The one to whom God made this world subject is not some distant conqueror, mighty warlord, or calculating politician; he isn’t someone who just wants everything to run smoothly with no complications, and never mind what happens to individuals in the machine. No, he’s the one who grieves as we grieve for the sister who is addicted to meth, for the brother who has just been abandoned by an unfaithful wife, for the father who has Alzheimer’s and the mother whose husband no longer remembers her, for the daughter who longs to have children and cannot, for the son who has declared his hatred of God and started wearing pink triangles and rainbows.

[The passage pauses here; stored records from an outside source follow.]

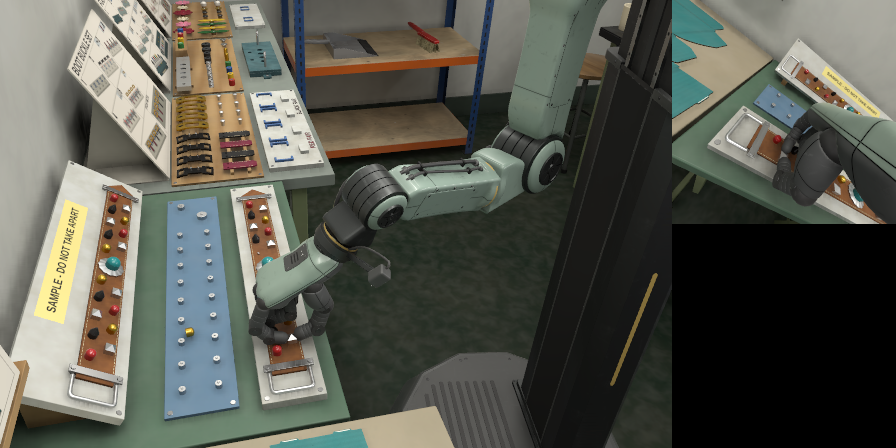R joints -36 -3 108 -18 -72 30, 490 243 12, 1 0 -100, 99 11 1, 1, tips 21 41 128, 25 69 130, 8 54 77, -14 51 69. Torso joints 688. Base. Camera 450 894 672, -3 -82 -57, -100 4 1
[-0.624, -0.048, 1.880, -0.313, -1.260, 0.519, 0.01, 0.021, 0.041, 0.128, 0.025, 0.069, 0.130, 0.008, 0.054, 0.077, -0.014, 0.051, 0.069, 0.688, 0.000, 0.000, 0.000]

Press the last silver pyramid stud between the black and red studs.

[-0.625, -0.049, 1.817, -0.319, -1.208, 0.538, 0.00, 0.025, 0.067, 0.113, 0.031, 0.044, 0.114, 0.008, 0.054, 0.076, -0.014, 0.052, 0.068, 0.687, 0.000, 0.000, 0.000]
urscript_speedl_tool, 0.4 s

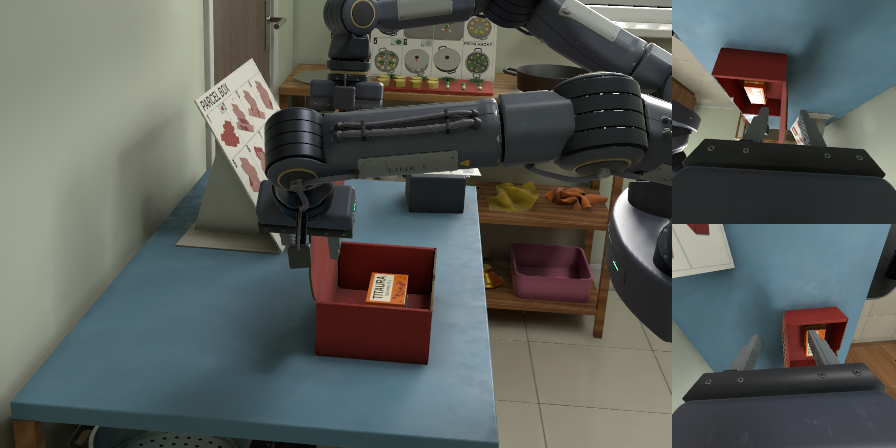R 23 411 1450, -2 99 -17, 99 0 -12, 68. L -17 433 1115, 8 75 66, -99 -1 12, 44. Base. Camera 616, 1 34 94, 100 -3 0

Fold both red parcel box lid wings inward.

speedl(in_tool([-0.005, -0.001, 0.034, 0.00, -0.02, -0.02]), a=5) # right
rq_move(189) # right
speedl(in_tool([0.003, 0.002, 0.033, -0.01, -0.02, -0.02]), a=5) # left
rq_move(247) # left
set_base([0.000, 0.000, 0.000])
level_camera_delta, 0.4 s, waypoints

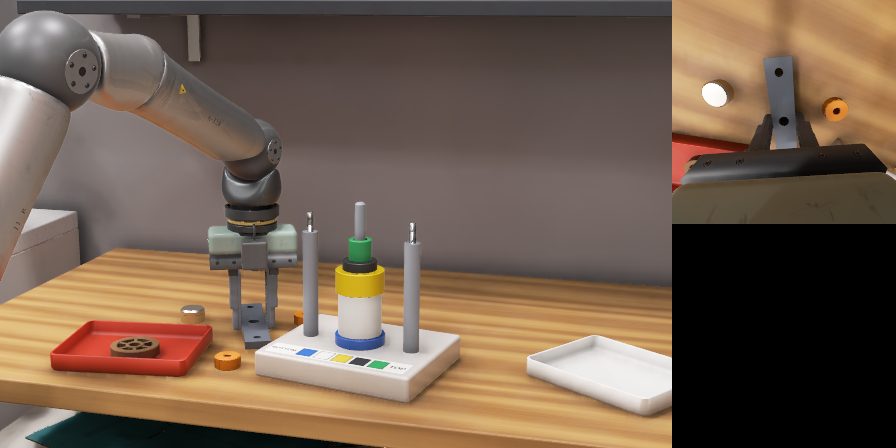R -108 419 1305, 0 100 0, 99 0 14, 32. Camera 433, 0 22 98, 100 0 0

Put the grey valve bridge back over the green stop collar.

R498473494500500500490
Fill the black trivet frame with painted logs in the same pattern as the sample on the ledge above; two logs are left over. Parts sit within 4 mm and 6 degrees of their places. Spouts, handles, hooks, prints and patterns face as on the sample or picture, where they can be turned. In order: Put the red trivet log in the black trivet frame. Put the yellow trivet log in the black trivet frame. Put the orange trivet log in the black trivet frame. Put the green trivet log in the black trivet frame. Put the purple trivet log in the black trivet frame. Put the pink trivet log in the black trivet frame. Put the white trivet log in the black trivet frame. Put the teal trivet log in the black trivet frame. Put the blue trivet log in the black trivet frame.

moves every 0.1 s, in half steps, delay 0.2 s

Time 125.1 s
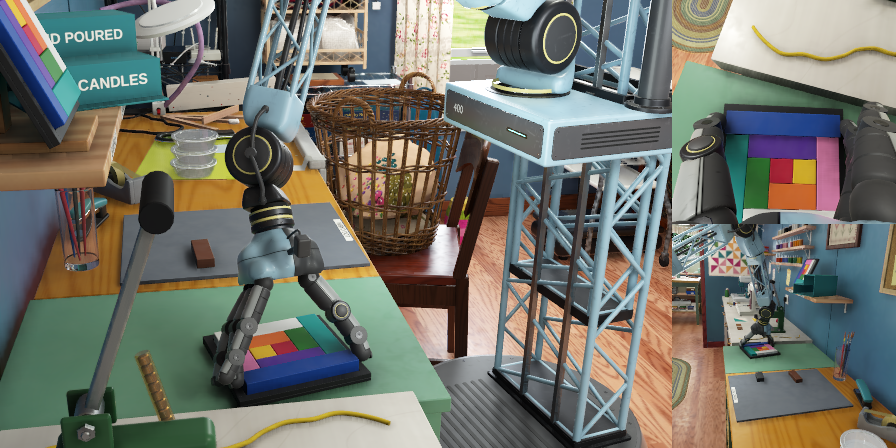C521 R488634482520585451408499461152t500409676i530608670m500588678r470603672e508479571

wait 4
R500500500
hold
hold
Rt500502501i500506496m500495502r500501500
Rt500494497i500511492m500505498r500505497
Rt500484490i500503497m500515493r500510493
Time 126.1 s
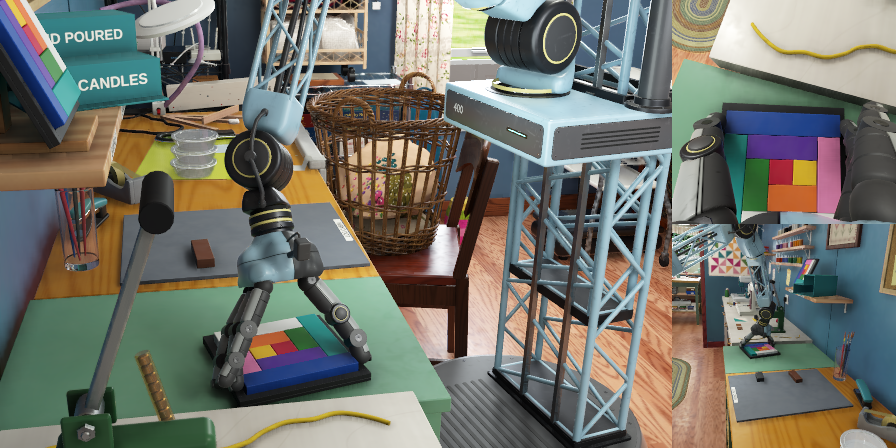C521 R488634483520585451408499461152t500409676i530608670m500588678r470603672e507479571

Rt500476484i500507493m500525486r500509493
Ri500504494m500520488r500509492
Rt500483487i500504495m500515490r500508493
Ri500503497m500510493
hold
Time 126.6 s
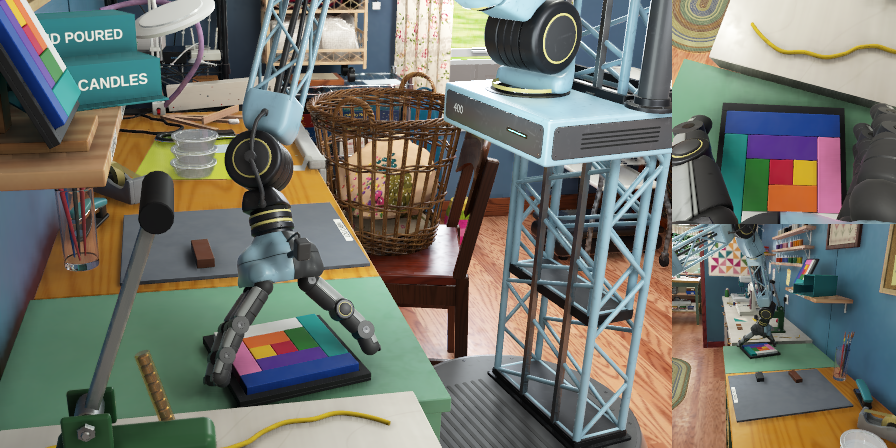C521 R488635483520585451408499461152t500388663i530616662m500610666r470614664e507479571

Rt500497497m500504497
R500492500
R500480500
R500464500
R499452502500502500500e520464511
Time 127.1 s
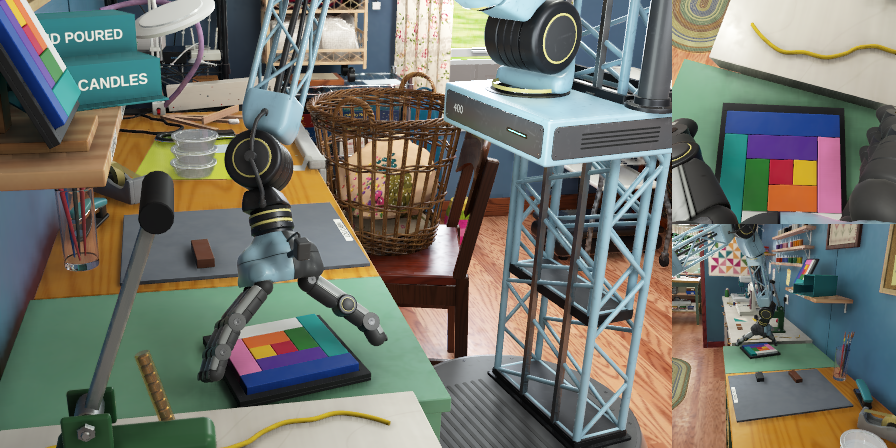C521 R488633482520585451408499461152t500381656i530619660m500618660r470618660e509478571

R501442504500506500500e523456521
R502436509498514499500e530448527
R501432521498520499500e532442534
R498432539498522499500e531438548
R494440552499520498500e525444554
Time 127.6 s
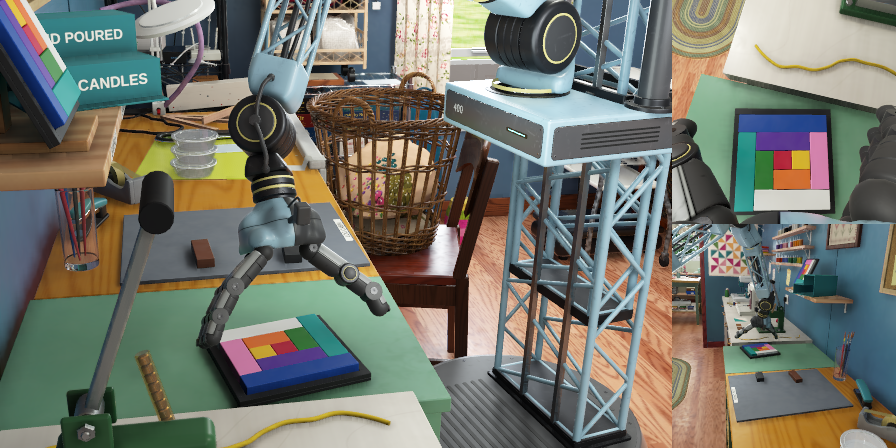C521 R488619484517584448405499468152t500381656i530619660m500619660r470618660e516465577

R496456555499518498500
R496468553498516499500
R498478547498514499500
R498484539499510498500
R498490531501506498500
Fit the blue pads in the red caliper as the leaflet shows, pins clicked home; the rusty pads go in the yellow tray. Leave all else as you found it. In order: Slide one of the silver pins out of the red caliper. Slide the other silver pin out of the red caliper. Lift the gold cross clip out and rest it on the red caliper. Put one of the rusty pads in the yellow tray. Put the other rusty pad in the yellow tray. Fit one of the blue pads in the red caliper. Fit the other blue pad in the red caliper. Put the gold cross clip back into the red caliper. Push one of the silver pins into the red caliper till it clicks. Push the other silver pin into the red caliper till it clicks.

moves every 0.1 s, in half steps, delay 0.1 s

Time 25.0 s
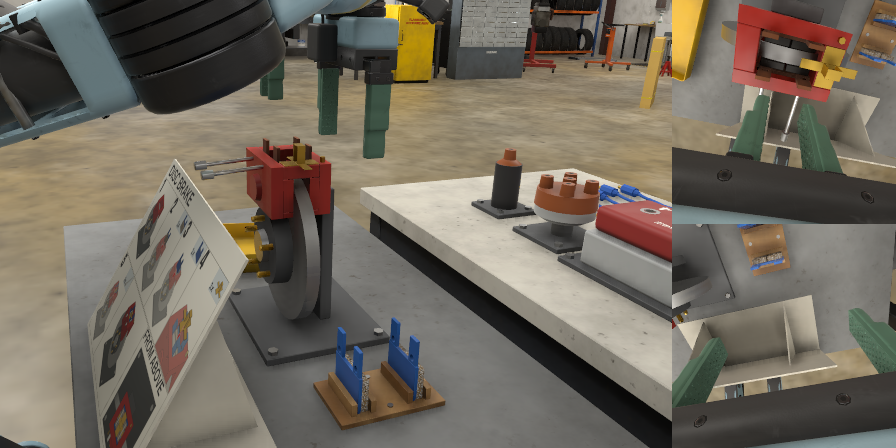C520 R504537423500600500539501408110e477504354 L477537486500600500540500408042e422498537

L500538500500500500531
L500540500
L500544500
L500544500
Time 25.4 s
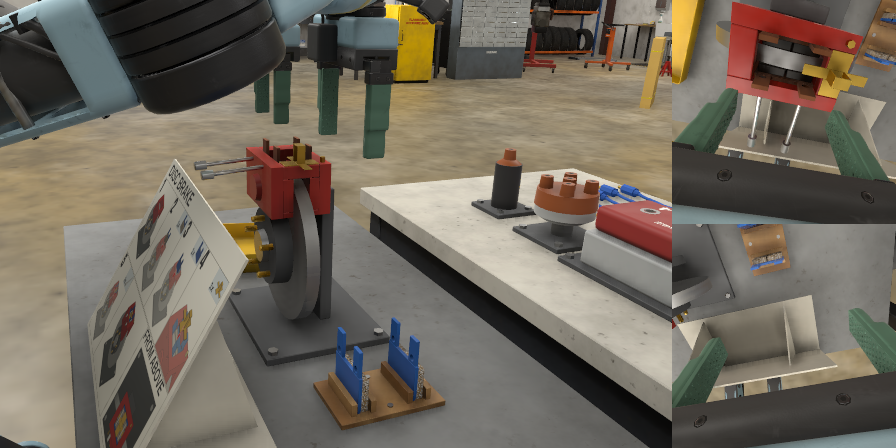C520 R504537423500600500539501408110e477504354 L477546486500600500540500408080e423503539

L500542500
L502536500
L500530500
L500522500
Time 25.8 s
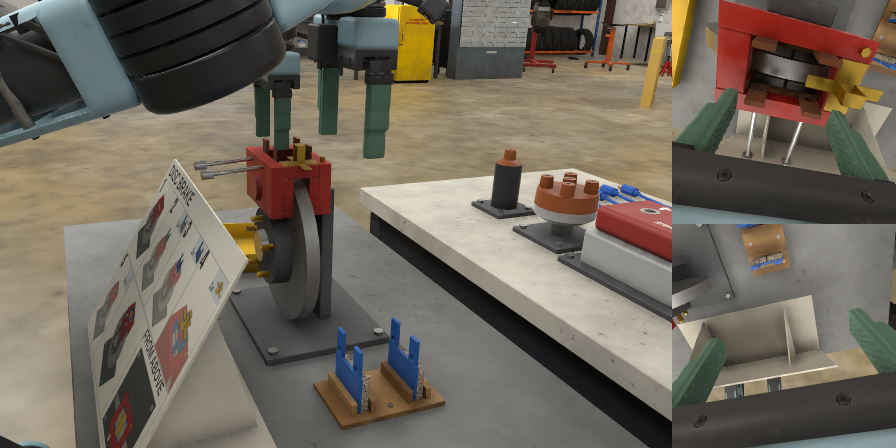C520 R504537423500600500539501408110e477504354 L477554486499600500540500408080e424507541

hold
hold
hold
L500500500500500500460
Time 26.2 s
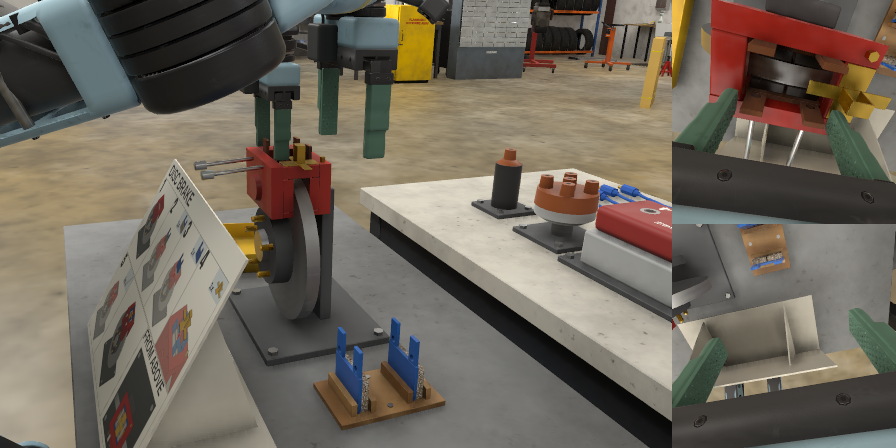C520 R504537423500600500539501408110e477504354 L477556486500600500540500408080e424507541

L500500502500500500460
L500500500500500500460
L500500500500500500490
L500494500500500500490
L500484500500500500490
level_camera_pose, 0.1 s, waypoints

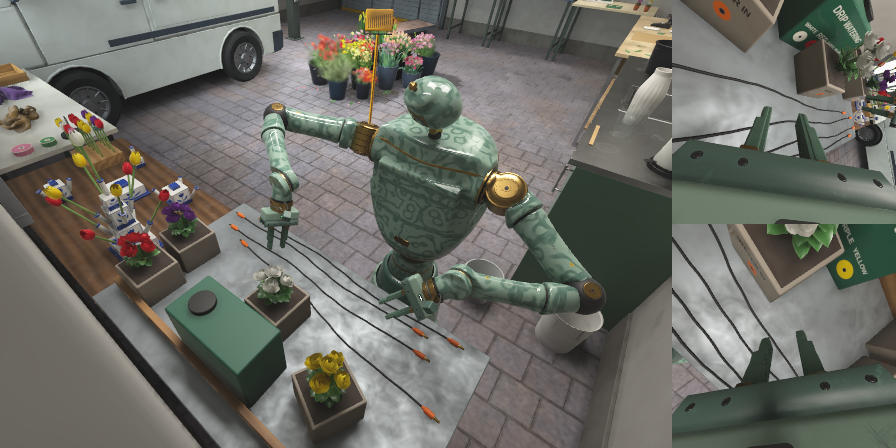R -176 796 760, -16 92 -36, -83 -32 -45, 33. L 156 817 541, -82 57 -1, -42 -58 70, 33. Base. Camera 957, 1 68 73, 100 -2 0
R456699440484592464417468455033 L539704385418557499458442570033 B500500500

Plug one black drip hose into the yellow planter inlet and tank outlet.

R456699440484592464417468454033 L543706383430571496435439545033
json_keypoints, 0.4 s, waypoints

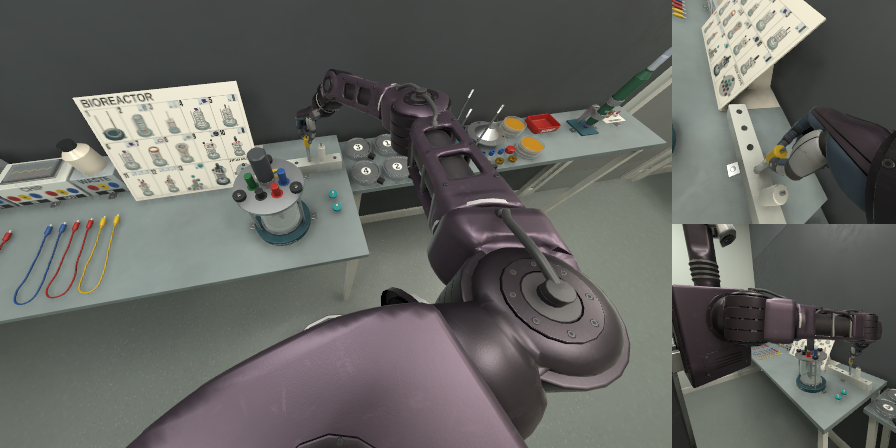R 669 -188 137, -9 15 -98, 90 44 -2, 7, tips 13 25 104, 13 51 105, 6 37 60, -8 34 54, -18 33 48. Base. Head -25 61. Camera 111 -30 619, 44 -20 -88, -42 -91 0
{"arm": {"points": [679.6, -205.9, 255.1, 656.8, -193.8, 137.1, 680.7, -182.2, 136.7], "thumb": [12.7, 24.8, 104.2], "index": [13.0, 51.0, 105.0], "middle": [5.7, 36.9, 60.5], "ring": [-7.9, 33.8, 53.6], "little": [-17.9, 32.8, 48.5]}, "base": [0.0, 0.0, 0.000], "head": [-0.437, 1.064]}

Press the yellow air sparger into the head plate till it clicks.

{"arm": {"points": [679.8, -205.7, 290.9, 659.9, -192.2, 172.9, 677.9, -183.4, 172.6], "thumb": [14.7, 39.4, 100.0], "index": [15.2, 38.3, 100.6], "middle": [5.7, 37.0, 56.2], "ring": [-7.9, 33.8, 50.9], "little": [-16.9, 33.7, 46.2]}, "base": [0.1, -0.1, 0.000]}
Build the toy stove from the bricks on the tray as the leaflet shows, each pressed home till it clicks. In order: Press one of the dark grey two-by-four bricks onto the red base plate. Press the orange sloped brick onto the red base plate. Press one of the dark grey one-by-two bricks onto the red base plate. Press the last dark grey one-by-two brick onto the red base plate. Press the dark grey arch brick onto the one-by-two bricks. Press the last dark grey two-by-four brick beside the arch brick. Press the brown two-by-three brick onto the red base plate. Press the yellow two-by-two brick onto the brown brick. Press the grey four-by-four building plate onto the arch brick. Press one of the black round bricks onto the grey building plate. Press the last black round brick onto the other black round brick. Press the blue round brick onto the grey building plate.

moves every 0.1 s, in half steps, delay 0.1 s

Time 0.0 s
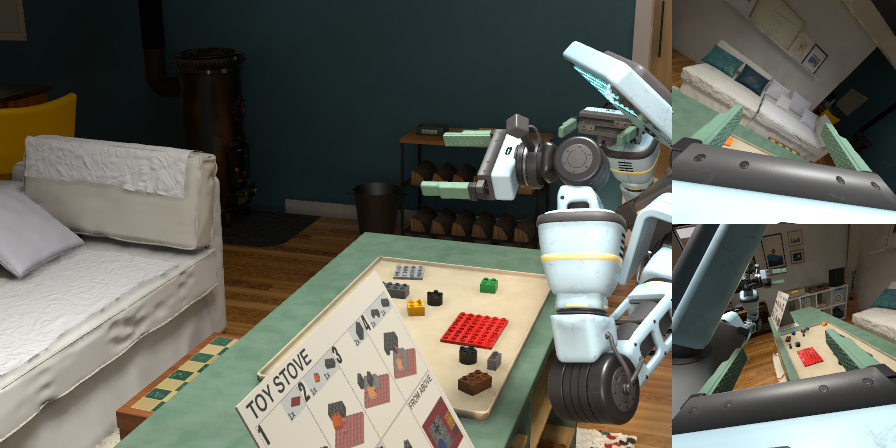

No, with the eyes of this world, we do not see all things subject to him, not on this tortured, fractured planet of myeloma and Alzheimer’s, terrorism and murder, deformity and death, war and betrayal; but with the eyes of faith, we can look at the cancer clinic and the dementia unit, at the battlefield and the funeral, and at every other place where people sin and people suffer—which is everywhere—and we see Jesus. Because Jesus is there, bringing reconciliation, redemption, repentance, and healing. This is the gospel, not that Jesus is striding through the world preventing the bad people from causing suffering, but that when suffering comes, he is in it with us, working through it for our good, to bring us his victory—and that he is enough. He is enough for us now; he is enough for us for always.